De Vrede of het Verdrag van Melun is een vredesverdrag dat op 11 april 1226 werd gesloten tussen Vlaanderen en Frankrijk in Melun. Het bevatte de voorwaarden voor de vrijlating van Ferrand van Portugal, graaf-gemaal van Vlaanderen, die tijdens de Slag bij Bouvines door de Franse koning Filips August was gevangengenomen.

Vrede van Melun
Verdragstype vredesverdrag
Ondertekend 11 april 1226 in Melun
Voorwaarden voor inwerkingtreding vrijlating van Ferrand van Portugal
Ondertekenaars Lodewijk VIII van Frankrijk
Johanna van Constantinopel
Partijen Vlaanderen
Frankrijk
Portaal  Portaalicoon   Politiek

Koning Lodewijk VIII van Frankrijk, opvolger van Filips August, kwam met Ferrands echtgenote, Johanna van Constantinopel, overeen dat Ferrand op Kerstmis 1226 zou vrijkomen. Op 8 november 1226 stierf Lodewijk VIII echter. Daarna werd er een nieuw verdrag afgesloten tussen Blanche van Castilië, in naam van haar minderjarige zoon Lodewijk IX van Frankrijk, en Ferrand en Johanna, te Parijs. Uiteindelijk kwam Ferrand op 6 januari 1227 vrij.

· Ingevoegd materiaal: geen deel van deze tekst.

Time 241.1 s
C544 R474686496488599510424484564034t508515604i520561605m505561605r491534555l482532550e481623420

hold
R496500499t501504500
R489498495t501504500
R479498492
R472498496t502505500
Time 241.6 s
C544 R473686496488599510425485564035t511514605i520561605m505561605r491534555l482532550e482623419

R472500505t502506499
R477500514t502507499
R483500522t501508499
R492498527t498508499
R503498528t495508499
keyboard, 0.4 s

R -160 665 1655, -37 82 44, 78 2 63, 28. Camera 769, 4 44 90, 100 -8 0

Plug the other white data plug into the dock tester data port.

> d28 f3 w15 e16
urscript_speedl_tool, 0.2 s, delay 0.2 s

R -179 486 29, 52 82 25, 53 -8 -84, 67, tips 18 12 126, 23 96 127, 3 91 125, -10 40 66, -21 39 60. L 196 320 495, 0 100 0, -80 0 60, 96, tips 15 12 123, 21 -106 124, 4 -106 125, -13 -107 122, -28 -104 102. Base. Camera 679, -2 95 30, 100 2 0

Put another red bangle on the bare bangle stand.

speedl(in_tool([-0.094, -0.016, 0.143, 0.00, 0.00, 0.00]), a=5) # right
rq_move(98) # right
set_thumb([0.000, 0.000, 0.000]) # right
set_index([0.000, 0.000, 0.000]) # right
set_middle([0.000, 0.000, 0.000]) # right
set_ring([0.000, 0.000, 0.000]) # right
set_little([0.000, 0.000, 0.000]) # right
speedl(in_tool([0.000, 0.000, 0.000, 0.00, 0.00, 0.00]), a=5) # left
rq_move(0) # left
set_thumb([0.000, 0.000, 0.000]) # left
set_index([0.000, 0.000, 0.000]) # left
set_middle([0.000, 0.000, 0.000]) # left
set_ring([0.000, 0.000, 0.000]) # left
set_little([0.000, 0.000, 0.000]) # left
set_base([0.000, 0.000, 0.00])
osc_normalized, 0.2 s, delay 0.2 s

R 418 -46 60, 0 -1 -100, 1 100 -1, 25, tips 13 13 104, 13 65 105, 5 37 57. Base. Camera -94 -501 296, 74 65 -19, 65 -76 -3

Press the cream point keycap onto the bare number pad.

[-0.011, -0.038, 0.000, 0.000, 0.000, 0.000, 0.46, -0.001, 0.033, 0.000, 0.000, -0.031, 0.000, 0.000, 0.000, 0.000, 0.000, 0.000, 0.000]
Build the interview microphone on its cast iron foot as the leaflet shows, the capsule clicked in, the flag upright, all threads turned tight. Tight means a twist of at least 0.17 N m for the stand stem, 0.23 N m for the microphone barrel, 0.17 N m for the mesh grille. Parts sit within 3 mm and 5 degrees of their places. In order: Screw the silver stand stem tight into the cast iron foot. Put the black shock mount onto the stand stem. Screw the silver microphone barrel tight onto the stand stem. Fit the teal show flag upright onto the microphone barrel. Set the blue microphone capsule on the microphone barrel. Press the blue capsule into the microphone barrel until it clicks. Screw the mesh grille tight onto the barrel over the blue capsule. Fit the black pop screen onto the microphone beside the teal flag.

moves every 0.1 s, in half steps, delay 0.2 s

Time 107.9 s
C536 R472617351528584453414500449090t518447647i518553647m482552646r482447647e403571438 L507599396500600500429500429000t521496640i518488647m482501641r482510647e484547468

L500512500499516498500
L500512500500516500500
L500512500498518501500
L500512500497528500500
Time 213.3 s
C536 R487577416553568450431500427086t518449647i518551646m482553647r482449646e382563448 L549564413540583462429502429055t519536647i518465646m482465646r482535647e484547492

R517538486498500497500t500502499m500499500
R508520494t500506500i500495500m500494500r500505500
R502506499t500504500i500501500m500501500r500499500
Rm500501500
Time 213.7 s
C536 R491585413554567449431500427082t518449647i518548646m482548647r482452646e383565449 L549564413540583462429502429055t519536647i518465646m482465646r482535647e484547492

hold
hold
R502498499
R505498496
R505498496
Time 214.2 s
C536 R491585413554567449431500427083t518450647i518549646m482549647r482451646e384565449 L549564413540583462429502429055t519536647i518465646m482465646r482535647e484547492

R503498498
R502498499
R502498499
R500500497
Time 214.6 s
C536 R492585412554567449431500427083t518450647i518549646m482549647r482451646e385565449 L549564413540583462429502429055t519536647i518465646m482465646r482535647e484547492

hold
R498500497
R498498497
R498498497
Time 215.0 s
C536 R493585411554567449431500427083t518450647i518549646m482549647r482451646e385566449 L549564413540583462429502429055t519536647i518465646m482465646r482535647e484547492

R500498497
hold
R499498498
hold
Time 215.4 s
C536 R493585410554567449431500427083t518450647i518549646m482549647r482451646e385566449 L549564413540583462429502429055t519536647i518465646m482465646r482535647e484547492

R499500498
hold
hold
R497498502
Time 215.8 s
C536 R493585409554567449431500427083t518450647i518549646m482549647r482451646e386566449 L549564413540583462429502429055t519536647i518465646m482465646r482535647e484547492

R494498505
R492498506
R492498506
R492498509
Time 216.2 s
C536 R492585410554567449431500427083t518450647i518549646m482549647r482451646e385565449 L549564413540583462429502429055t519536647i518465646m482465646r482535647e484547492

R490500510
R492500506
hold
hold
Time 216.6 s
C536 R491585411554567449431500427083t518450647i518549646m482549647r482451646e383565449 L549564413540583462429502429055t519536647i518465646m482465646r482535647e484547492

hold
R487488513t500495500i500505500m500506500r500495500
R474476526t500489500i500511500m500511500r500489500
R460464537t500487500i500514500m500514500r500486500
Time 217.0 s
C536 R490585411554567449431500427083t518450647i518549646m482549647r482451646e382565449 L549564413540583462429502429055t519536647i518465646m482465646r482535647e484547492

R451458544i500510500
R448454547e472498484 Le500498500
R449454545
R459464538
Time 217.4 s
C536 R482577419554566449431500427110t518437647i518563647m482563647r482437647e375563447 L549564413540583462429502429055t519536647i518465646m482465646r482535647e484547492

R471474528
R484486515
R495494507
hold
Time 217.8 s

In het verdrag hadden Ferrand en Johanna zich onderworpen aan de Franse kroon. Voorts hadden ze toegezegd in Kroon-Vlaanderen geen nieuwe kastelen meer te bouwen en de bestaande slechts mits uitdrukkelijke toestemming te veranderen. Voorts dienden ze 50.000 Parijse ponden te betalen. In een eerste fase voldeden ze de helft en gaven ze Rijsel, Douai en Sluis in onderpand.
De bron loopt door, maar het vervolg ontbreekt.